Generally speaking, in order for IO actions to be properly ordered and behave predictably, each action needs to complete fully before the next action is run. In a do-block, this means that this works:

main = do
    sequence (map putStrLn ["This","action","will","complete"])
    putStrLn "before we get here"

but unfortunately this won't work, if that final IO action was important:

dontRunMe = do
    putStrLn "This is a problem when an action is"
    sequence (repeat (putStrLn "infinite"))
    putStrLn "<not printed>"

So, even though sequence can be specialized to the right type signature:

sequence :: [IO a] -> IO [a]

it doesn't work as expected on an infinite list of IO actions. You'll have no problem defining such a sequence:

badSeq :: IO [Char]
badSeq = sequence (repeat (return '+'))

but any attempt to execute the IO action (e.g., by trying to print the head of the resulting list) will hang:

main = (head <$> badSeq) >>= print

It doesn't matter if you only need a part of the result. You won't get anything out of the IO monad until the entire sequence is done (so "never" if the list is infinite).

The "Lazy IO" Solution

If you want to get data from a partially completed IO action, you need to be explicit about it and make use of a scary-sounding Haskell escape hatch, unsafeInterleaveIO. This function takes an IO action and "defers" it so that it won't actually execute until the value is demanded.

The reason this is unsafe in general is that an IO action that makes sense now, might mean something different if actually executed at a later time point.

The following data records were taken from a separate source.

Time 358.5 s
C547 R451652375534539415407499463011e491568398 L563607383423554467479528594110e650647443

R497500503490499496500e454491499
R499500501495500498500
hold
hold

As a simple example, an IO action that truncates/removes a file has a very different effect if it's executed before versus after updated file contents are written!

Anyway, what you'd want to do here is write a lazy version of sequence:

import System.IO.Unsafe (unsafeInterleaveIO)

lazySequence :: [IO a] -> IO [a]
lazySequence [] = return []  -- oops, not infinite after all
lazySequence (m:ms) = do
  x <- m
  xs <- unsafeInterleaveIO (lazySequence ms)
  return (x:xs)

The key point here is that, when a lazySequence infstream action is executed, it will actually execute only the first action; the remaining actions will be wrapped up in a deferred IO action that won't truly execute until the second and subsequent elements of the returned list are demanded.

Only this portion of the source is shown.